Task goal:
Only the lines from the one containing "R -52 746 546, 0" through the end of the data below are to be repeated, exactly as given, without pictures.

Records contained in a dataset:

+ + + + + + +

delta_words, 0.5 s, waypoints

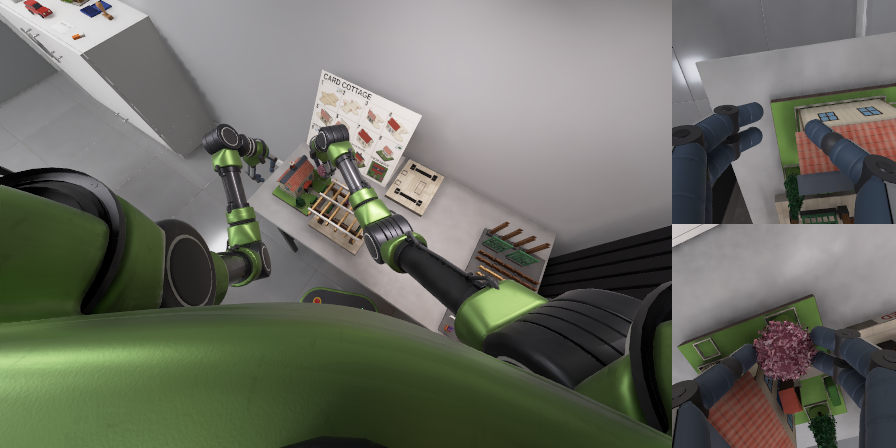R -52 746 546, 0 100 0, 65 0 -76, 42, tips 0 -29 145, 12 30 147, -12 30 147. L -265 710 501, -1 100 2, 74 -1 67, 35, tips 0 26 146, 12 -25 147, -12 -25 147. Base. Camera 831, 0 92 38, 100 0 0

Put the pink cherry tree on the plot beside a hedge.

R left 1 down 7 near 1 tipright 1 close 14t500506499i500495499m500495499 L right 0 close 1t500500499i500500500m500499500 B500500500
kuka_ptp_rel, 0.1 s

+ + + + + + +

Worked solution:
R -52 746 546, 0 100 0, 65 0 -76, 42, tips 0 -29 145, 12 30 147, -12 30 147. L -265 710 501, -1 100 2, 74 -1 67, 35, tips 0 26 146, 12 -25 147, -12 -25 147. Base. Camera 831, 0 92 38, 100 0 0

Put the pink cherry tree on the plot beside a hedge.

R left 1 down 7 near 1 tipright 1 close 14t500506499i500495499m500495499 L right 0 close 1t500500499i500500500m500499500 B500500500
kuka_ptp_rel, 0.1 s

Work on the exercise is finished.